Foreign students scared to leave their homes after stabbings in St Petersburg
An African student was stabbed to death and another seriously wounded in St Petersburg over the Christmas weekend, raising fears that hate crimes are spreading across Russia. A Cameroonian student was killed just hours after another two Africans were slashed with a knife on the same street. All three victims were members of St Petersburg's Water Transport University, where many foreigners study and live together in dormitories. Many are now terrified to go out onto the streets of St Petersburg.
"We don't know who the next victim will be," said Toni Dukimo, an African student who was a friend of the murdered victim. "Maybe it will be me, when I am going home tonight."
Russian police, who have been criticised for a muted response to a spate of similar attacks, were reluctant to describe the stabbing as racially motivated. "It could be hooliganism, a settling of scores, extremism," said Sergei Zaitsev, a local police spokesman. But human rights groups in Russia say the murder has all the hallmarks of a rise in racially motivated attacks by skinhead groups over the past few years which has been "practically ignored" by authorities and police.
Andrew Suberu, deputy head of African Unity, a support group for African students in St Petersburg, said skinheads were definitely involved.
"According to my information, the attackers looked like skinheads. Now such attacks are a usual story in St Petersburg," he said.
According to the Moscow Bureau of Human Rights (MBHR), 59 people have been killed in racist attacks in Russia in the past two years. In October, an 18-year-old Peruvian student was murdered in a southern university town popular with British students. Enrique Urtado was set upon by a gang of 20 youths who beat him and his friends with metal poles and wooden stakes.
Researchers have warned that Voronezh, a depressed city with high unemployment rates 300 miles south of Moscow, had become the country's main skinhead recruiting ground, labelling the city a "crucible of race hatred". Russia is estimated to be home to more than 50,000 skinheads, with 10,000 in Moscow and 5,000 in St Petersburg alone.

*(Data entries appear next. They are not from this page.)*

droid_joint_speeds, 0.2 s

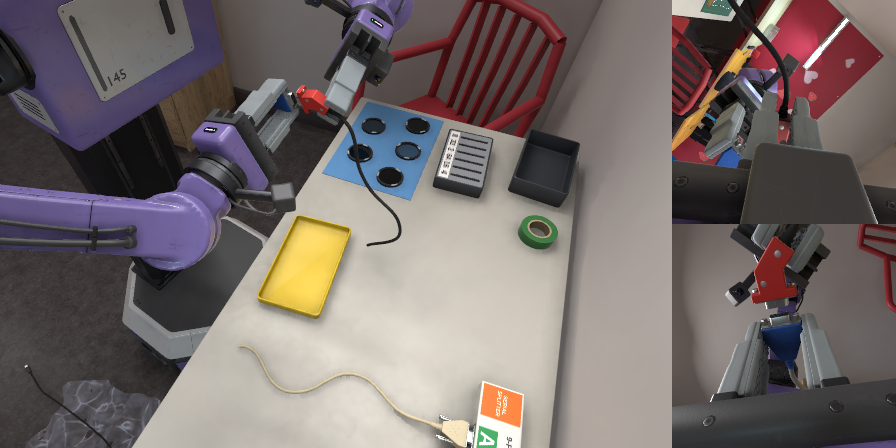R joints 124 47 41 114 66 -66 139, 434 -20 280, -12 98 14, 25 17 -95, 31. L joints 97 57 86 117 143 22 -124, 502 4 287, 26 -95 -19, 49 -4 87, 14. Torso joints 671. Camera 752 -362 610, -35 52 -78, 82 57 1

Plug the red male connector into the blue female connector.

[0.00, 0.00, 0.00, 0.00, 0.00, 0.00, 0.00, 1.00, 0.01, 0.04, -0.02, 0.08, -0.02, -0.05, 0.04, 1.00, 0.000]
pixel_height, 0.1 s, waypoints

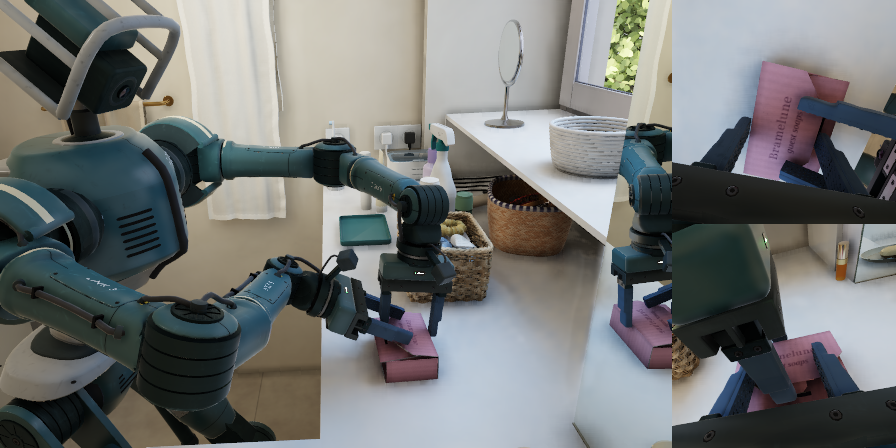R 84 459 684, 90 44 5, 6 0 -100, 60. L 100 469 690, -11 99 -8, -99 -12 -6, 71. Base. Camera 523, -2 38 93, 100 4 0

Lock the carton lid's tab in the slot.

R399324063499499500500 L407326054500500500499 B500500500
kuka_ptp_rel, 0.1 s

Critics argue the lethargic attitude of the police in chasing and prosecuting racist attacks has encouraged neo-Nazi groups to flourish. Using names such as "Blood and Honour", "Moscow Hammer Skin" and "Skin Legion" some observers fear their numbers could rise to over 100,000 within a few years.
It is not just extremist racism on the peripheries of society that is worrying observers. A leading racism monitoring website in Russia surveyed opinion in the first half of 2005 and found up to 60 per cent of Russians held some type of xenophobic viewpoint. Among the least-liked ethnic minorities were Chechens, Azeris and Armenians. Much of the neo-Nazi literature circulating among extremist groups in Russia has concentrated on insisting Russia is a purely white country.

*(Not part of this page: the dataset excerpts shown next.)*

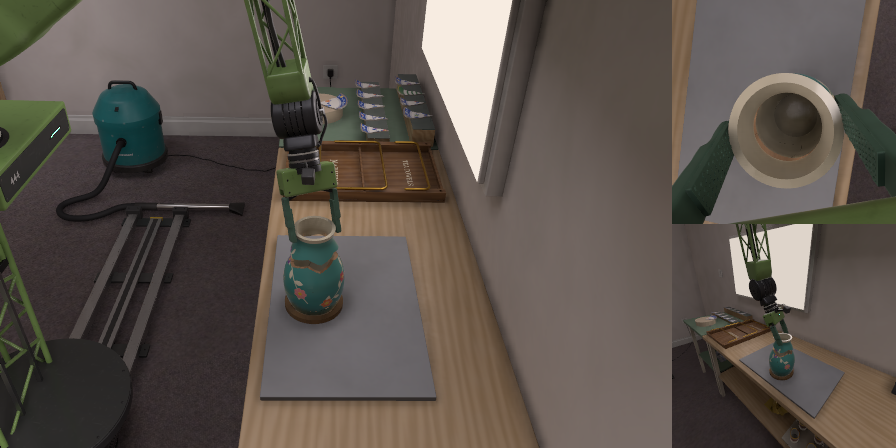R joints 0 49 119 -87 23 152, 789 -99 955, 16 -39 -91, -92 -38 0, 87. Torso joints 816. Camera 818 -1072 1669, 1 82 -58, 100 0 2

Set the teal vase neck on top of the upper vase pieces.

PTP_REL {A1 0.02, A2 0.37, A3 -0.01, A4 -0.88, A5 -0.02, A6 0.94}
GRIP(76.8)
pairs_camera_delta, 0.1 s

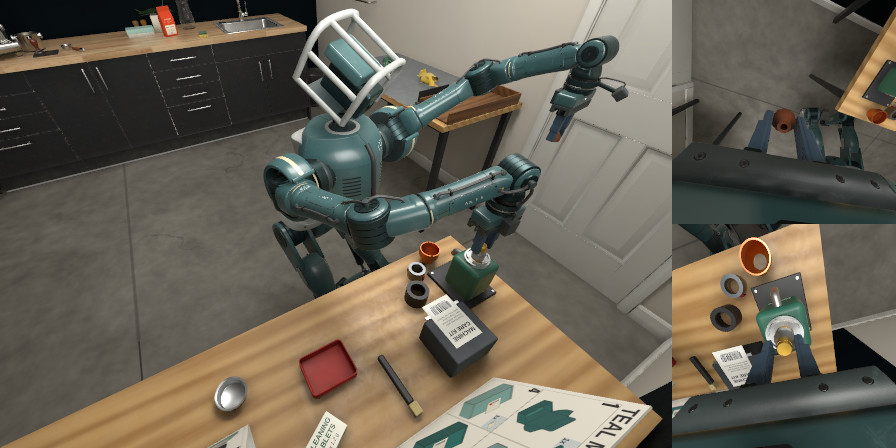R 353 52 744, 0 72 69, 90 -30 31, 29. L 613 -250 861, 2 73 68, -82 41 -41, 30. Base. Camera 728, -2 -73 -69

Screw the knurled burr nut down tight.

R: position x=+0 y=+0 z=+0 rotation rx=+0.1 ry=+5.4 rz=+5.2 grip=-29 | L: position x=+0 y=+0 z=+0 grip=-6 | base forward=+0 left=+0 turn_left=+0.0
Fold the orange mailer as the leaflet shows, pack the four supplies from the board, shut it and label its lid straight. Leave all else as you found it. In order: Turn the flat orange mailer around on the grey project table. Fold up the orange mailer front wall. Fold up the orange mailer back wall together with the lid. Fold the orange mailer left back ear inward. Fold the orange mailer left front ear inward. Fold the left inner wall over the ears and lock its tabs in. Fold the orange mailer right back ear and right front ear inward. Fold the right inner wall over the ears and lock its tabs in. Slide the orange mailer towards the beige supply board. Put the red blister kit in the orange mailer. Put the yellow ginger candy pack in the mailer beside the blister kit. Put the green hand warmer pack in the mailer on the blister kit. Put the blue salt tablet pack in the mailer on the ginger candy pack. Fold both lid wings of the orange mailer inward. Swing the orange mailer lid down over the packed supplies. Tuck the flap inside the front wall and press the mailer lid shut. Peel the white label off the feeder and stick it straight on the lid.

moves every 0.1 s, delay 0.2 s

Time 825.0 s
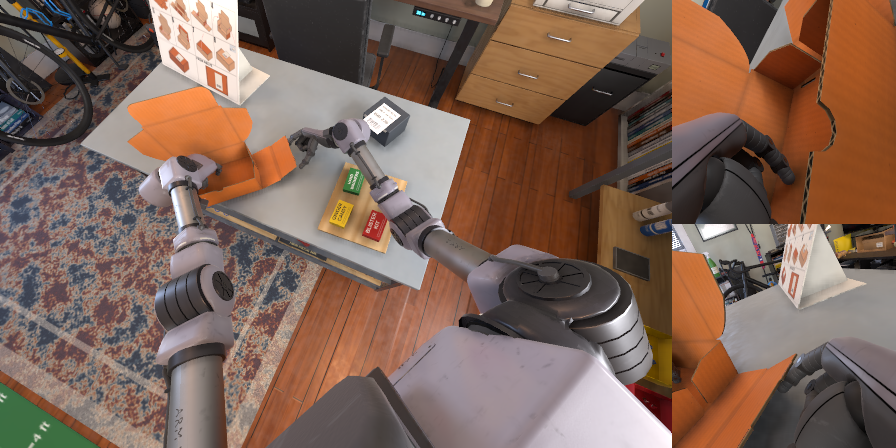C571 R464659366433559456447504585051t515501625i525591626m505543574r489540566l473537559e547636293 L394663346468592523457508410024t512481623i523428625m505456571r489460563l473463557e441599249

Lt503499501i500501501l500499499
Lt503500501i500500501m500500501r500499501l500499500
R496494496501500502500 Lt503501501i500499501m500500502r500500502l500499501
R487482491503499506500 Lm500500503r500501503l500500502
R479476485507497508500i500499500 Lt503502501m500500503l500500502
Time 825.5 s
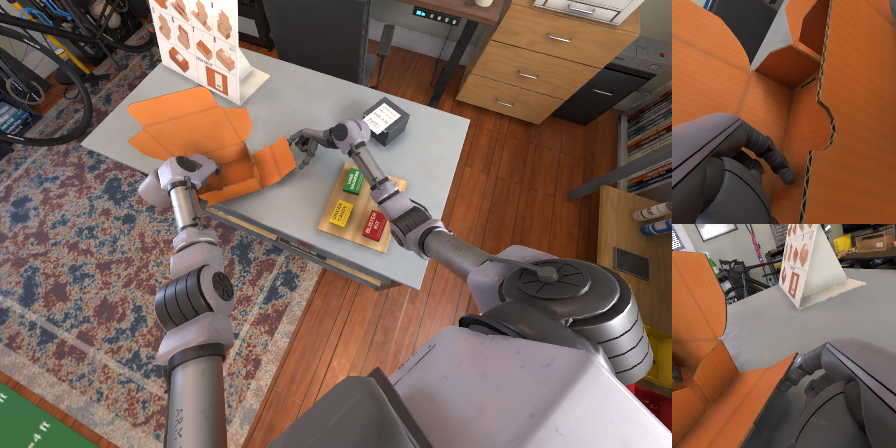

Political parties have also increasingly resorted to tough immigration policies and xenophobic rhetoric to win votes. The MBHR recently published a report monitoring xenophobia during the Moscow local elections and found "a number of political parties adhering to xenophobic slogans in their election campaigns". Slogans such as "Russia for Russians" and "Russian faces in the Russian capital" were increasingly popular, they said.

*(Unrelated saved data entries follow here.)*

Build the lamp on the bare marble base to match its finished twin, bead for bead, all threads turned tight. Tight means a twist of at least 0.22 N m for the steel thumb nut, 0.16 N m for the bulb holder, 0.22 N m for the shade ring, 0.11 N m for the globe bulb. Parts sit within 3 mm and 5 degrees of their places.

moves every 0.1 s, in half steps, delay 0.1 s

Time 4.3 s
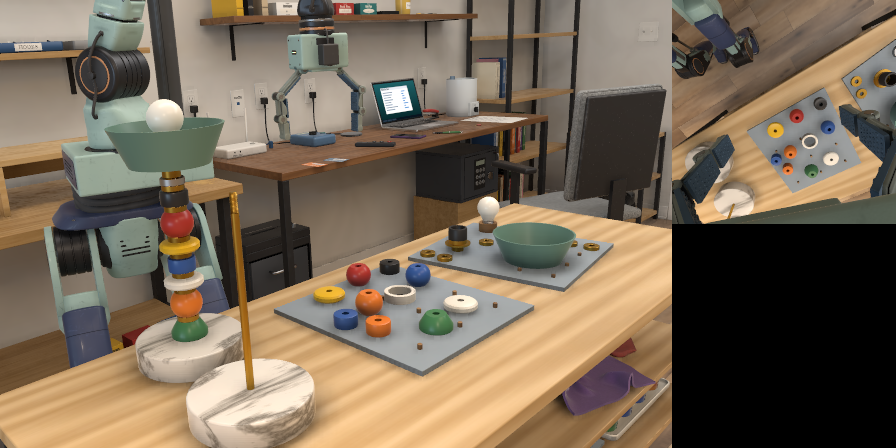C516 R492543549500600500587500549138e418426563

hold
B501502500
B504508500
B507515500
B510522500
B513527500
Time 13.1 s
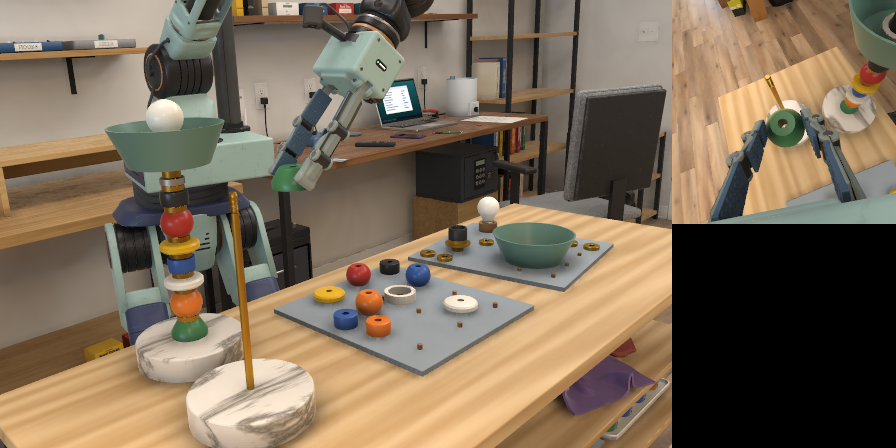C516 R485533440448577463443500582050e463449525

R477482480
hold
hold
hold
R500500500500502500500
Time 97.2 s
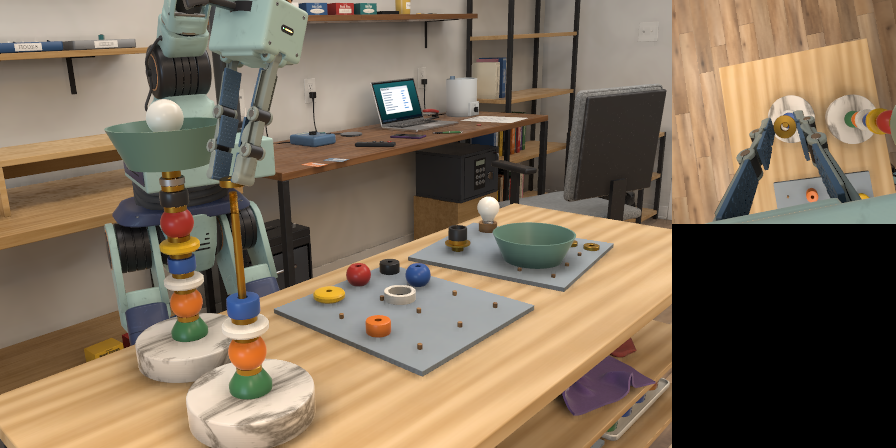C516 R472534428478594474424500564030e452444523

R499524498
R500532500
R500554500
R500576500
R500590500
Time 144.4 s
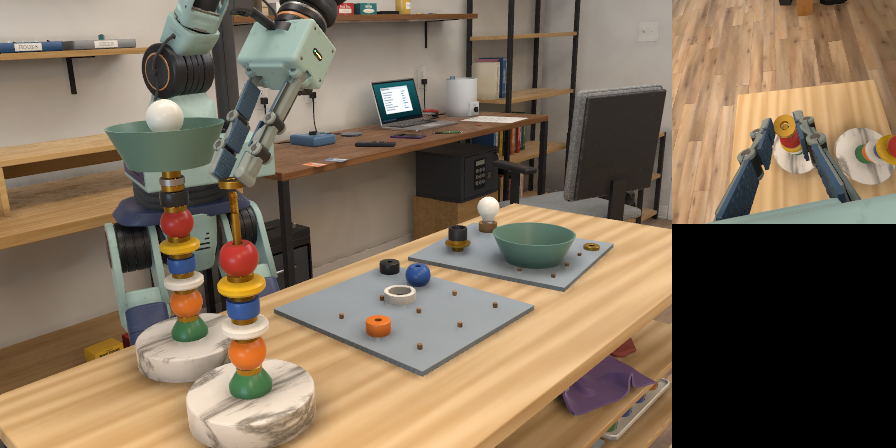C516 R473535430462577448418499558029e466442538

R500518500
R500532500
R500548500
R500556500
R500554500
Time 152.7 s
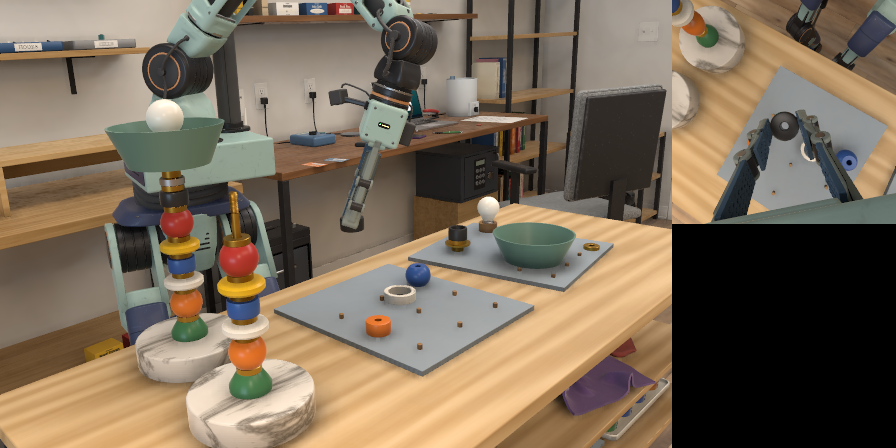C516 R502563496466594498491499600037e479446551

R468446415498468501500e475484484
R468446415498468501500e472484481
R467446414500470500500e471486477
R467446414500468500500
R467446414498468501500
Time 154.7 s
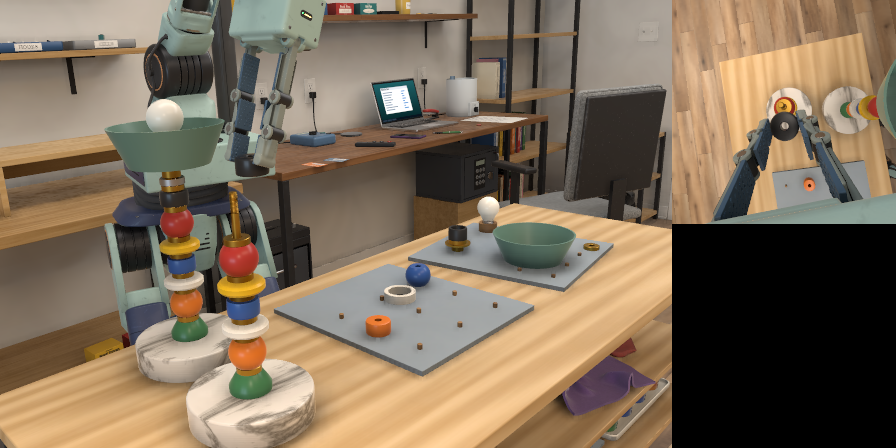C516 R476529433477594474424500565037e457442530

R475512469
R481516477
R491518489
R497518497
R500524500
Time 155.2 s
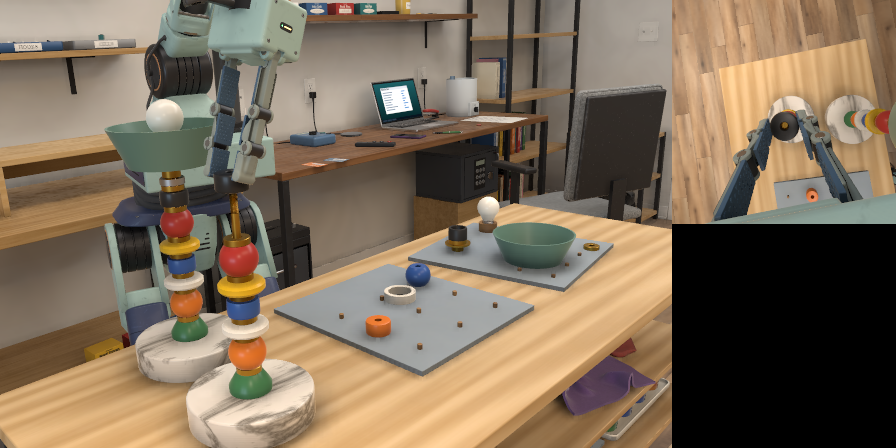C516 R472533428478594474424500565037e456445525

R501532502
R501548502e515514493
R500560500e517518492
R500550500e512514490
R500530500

In June this year, public figures from St Petersburg wrote an open letter to President Vladimir Putin warning him of the rise of neo-Nazism in Russia. "You certainly know that in the last years along with traditional anti-Semitism and xenophobia another kind of racism is thriving in Russia," they wrote. "The racism of Nazi nature is the ideological basis for crimes sweeping over our country."